The Commissioner contends that he may also interpret the provision: “(a]ny taxpayer entitled to a credit under this subsection for any taxable year may carry over and apply to its tax liability for any subsequent taxable year, not to exceed 5 taxable years, the portion of those credits . . . which were not allowed . . ..” G.L.c. 62, §6(3) and G.L.c. 63, §38Q(f). He interprets this provision to mean that credits may only apply within the first five years a taxpayer or nonprofit is eligible for the credit. However, the plain language unambiguously limits only those who are already entitled to a credit.

Indeed, the Commissioner does not argue that any provisions concerning transfer applications are ambiguous because he cannot plausibly so claim. To the contrary, the directive is unreasonable because the legislature left no room for interpretation in either G.L.c. 63, §38Q, or G.L.c. 62, §6(j). See Biogen IDEC MA, Inc., 454 Mass. at 186; Wellington, 359 Mass. at 452.

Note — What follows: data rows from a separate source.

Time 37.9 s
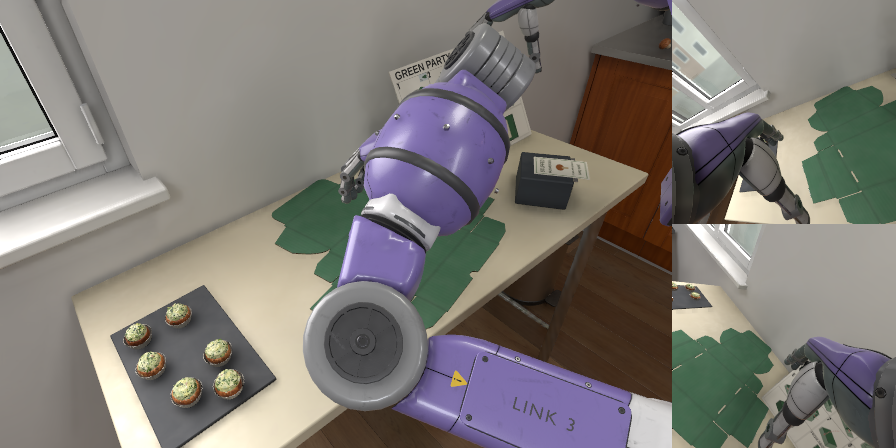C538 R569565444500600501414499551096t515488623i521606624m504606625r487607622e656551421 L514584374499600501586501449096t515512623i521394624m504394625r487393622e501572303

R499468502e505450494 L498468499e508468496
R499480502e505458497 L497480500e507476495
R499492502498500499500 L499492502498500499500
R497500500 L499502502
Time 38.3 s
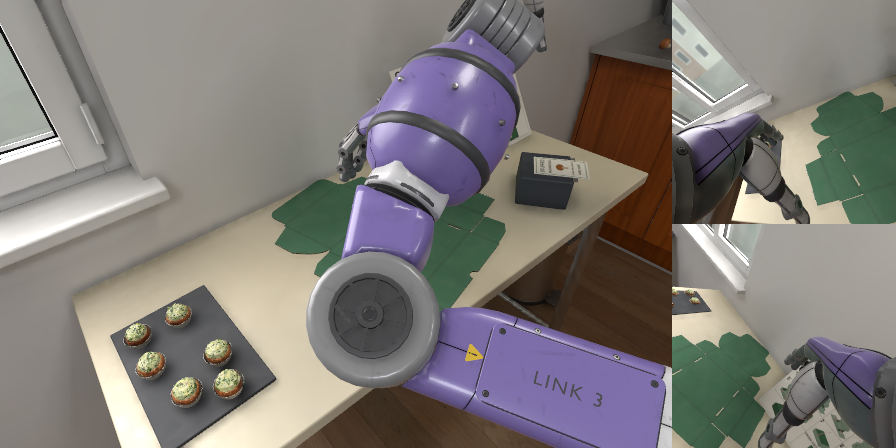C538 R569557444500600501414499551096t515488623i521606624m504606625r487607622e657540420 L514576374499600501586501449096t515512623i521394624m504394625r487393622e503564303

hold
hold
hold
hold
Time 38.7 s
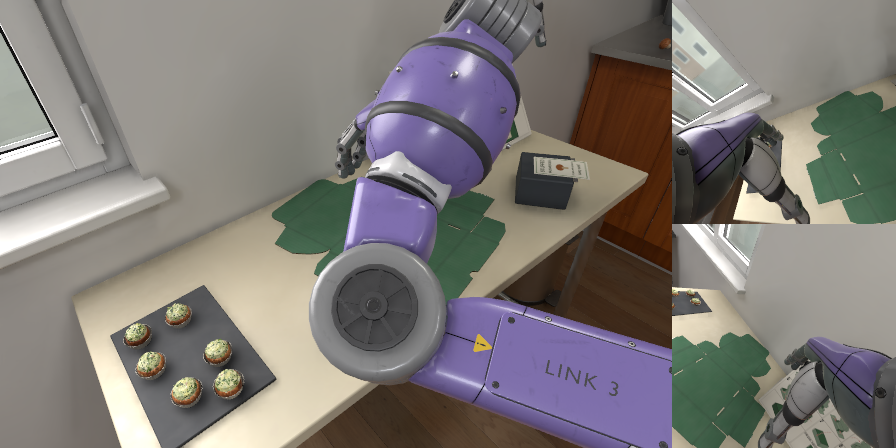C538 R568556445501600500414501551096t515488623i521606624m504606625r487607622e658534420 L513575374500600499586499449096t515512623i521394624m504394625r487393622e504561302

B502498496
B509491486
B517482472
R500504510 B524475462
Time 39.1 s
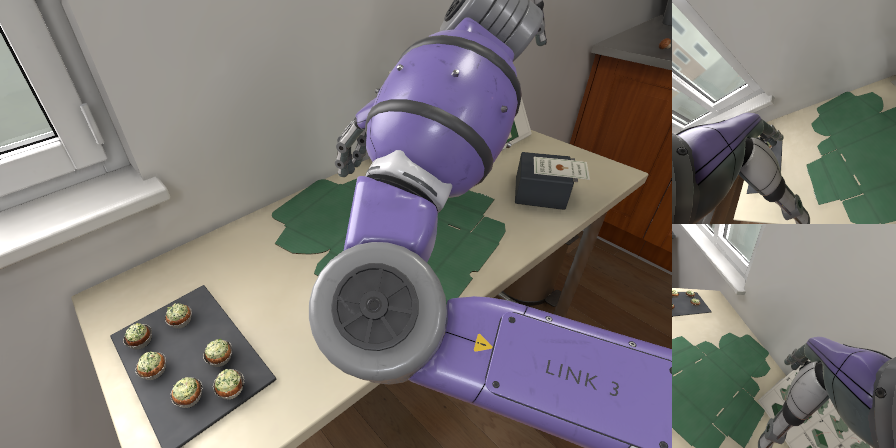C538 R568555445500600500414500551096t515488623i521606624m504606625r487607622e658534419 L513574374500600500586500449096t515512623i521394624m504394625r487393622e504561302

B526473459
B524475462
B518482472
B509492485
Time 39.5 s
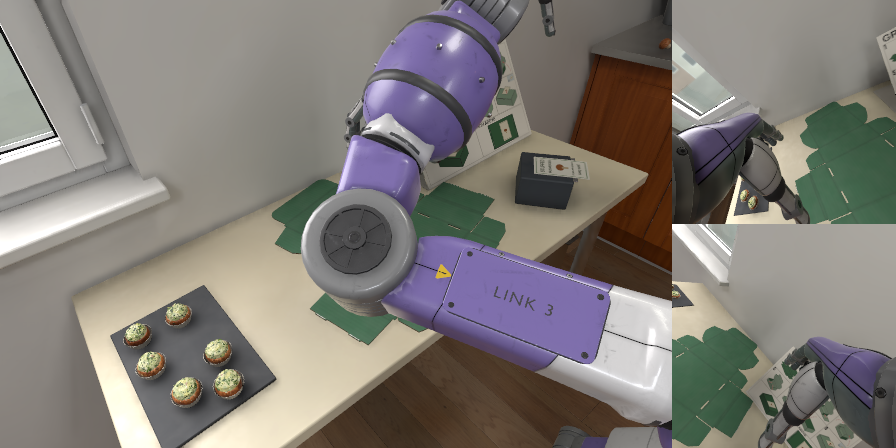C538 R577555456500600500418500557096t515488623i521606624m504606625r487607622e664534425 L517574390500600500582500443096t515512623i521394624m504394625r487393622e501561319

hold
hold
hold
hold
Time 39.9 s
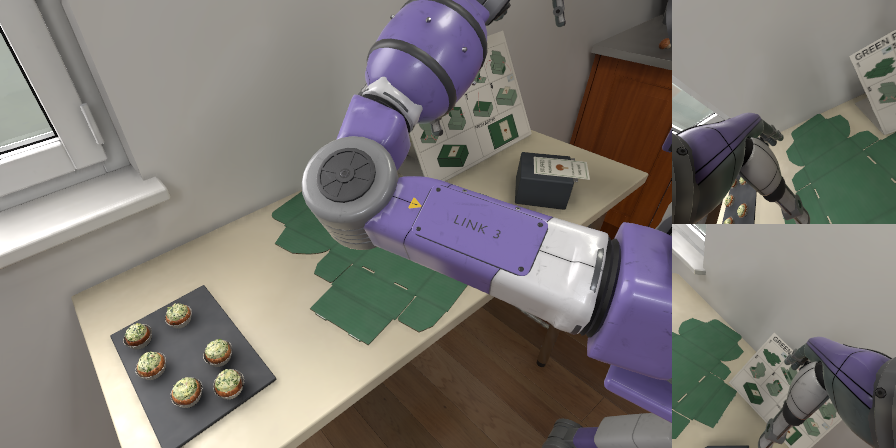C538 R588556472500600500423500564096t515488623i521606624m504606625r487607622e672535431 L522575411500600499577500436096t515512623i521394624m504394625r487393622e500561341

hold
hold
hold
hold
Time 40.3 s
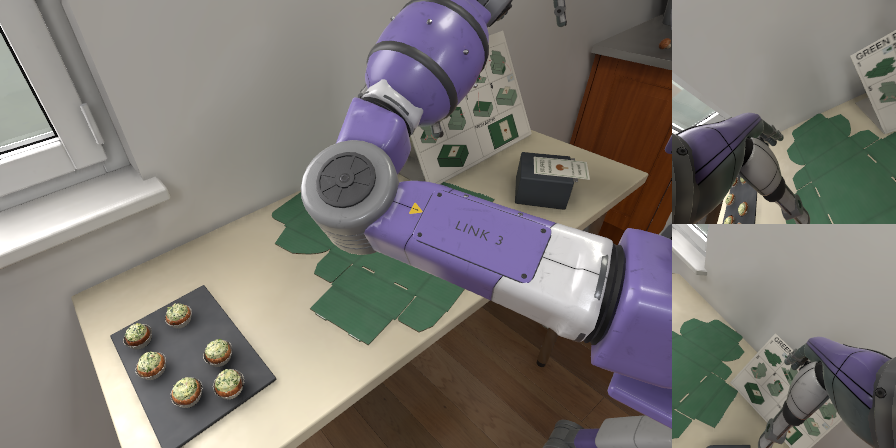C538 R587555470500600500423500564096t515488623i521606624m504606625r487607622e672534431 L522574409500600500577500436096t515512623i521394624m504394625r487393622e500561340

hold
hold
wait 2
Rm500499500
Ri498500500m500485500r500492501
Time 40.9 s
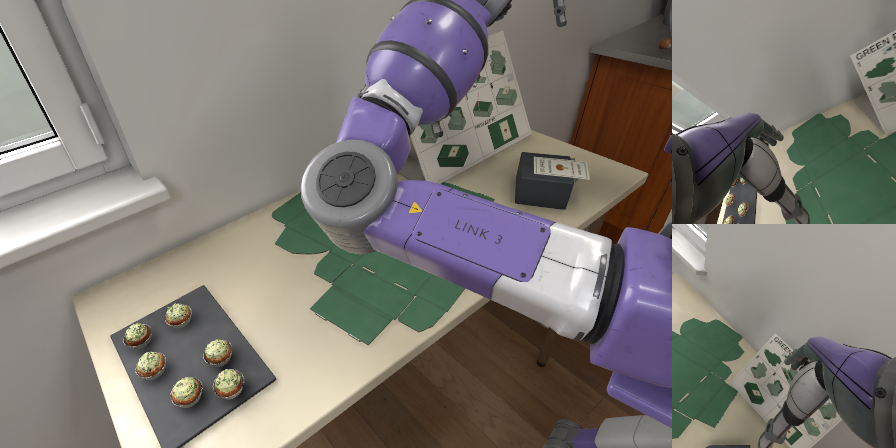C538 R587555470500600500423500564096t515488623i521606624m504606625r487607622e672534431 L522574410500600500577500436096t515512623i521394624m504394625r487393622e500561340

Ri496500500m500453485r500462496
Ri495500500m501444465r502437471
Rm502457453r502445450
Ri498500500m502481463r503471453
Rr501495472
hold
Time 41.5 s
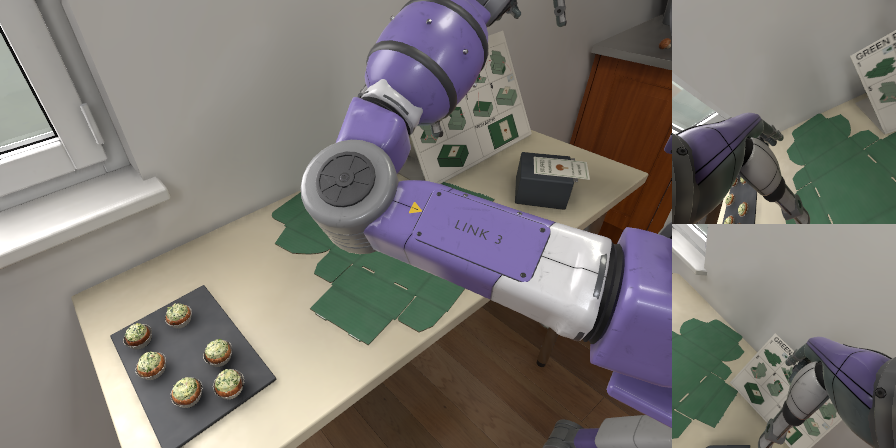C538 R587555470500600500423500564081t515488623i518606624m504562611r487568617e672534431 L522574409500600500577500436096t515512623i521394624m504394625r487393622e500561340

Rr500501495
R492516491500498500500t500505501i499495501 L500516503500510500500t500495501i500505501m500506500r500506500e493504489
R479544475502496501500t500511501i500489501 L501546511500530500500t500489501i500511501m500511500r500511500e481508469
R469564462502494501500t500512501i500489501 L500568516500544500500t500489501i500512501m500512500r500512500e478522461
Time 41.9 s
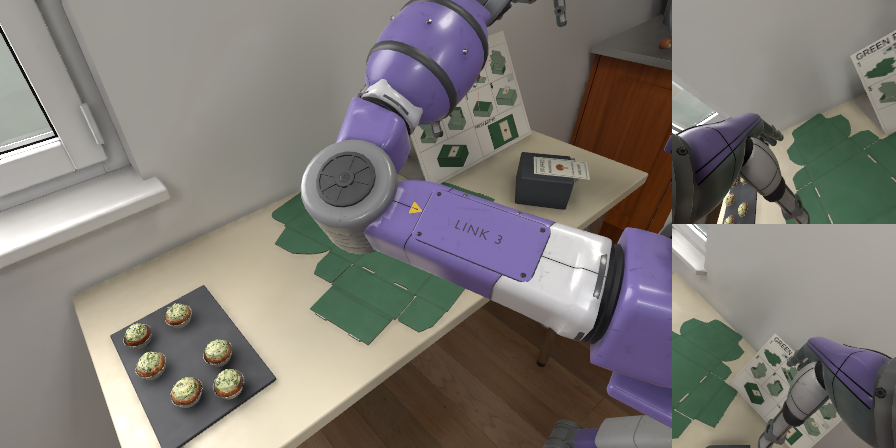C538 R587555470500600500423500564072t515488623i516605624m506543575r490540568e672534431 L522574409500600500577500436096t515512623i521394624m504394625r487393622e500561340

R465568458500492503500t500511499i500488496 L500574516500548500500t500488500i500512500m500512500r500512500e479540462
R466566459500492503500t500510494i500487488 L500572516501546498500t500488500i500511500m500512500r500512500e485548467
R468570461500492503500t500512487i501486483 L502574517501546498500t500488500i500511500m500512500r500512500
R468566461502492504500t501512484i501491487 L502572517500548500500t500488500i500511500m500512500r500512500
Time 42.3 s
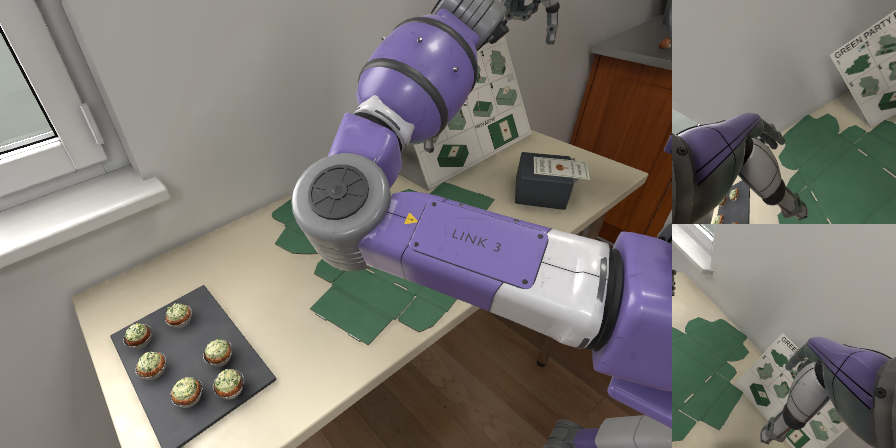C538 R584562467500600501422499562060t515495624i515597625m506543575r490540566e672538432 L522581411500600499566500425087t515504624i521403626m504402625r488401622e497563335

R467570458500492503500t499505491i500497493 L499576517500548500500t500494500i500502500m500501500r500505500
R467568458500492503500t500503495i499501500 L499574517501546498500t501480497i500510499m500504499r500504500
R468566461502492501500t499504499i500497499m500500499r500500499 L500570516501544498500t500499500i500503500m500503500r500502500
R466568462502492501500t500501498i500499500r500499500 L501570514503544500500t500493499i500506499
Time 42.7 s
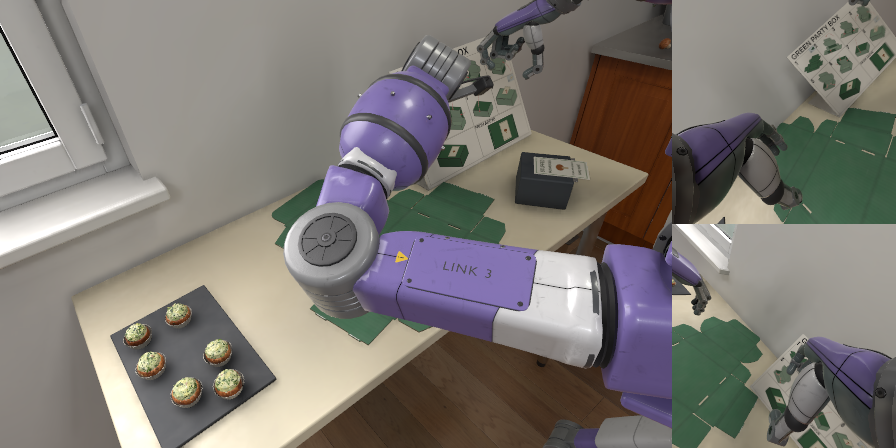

Directive 13-4 is unreasonable and DOR’s denial of the applications based on that directive was unlawful. It appears to be nothing more than a naked, confiscatory attempt by a state administrative agency to appropriate private property to fill government coffers.

ORDER

For these reasons, the plaintiffs Northeastern University, Trustees of Boston University, Wellesley College, and 131 Willow Avenue, LLC’s motions for judgment on the pleadings are ALLOWED and the defendant Commissioner of Revenue’s cross motion for judgment on the pleadings is DENIED. 
      
       This argument is without merit, because the universities and 131 Willow do not attempt to apply the amendments retroactively. To the contrary, they argue that the statute, as amended, encompasses costs incurred before the date of the 2006 amendment.
     
      
       The 2006 amendment, in pertinent part, simply added nonprofit organizations to the eligible applicants and inserted provisions allowing credit holders to transfer to another their available credits. The legislature did not amend, however, the language describing the requirements to qualify for the credit or the limitations imposed on those who hold one. G.L.c. 62, §6(j), and G.L.c. 63, §38Q.
     
      
       ssuming arguendo that the statutes were ambiguous, the directive would not merit deference. See Macys East, Inc., 441 Mass. at 806; First Federal Sav. & Loan Ass’n of Boston, 372 Mass. at 485. The directive bears modest weight under the present circumstances, because DOR waited seven years before it attempted to provide any form of guidance. See First Federal Sav. &Loan Ass'n of Boston, 372 Mass. at 485. In the absence of formal direction, DOR’s officials adopted the administrative practice of treating nonprofit and transfer applicants in the same way they had treated applicants before the 2006 amendment. See Wellington, 359 Mass. at 451-52.